2. In the pedal bicycle described in claim 1, The steering assist motor, the battery, the first power harness member, and the torque transmission mechanism are as follows: When viewing the aforementioned pedal-equipped bicycle in the vertical direction, the position located between the right outer edge of the left pedal supported by the left crank and the left outer edge of the right pedal supported by the right crank is: A bicycle with pedals.

3. In the pedal bicycle described in claim 1, The steering assist motor, the battery, the first power harness member, and the torque transmission mechanism are as follows: When viewing the aforementioned bicycle with pedals in the vertical direction, the following is located between the ends of the crank axle connecting the left crank and the right crank: A bicycle with pedals.
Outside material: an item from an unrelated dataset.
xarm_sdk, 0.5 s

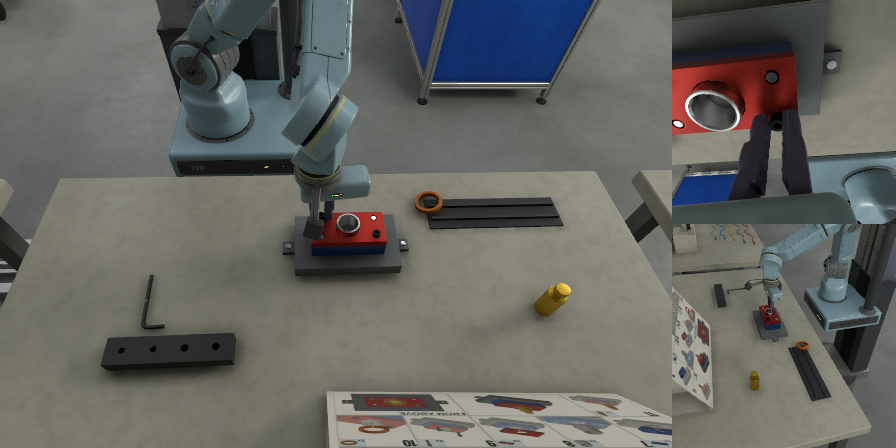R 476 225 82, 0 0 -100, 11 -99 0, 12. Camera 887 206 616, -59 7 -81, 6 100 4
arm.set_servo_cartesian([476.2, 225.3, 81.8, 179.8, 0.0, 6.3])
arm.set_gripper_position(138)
4. In the pedal bicycle according to claim 1 or 2, The steering assist motor, the battery, the first power harness member, and the torque transmission mechanism are as follows: When viewing the aforementioned pedal-equipped bicycle in the vertical direction, the position located between the left outer edge and the right outer edge of the down tube is: A bicycle with pedals.

5. In a pedal bicycle according to any one of claims 1 to 3, The steering assist motor, the battery, the first power harness member, and the torque transmission mechanism are as follows: When viewing the aforementioned pedal-equipped bicycle in the vertical direction, the front fork is located between the left outer edge of the left fork portion that supports the front wheel and the right outer edge of the right fork portion, A bicycle with pedals.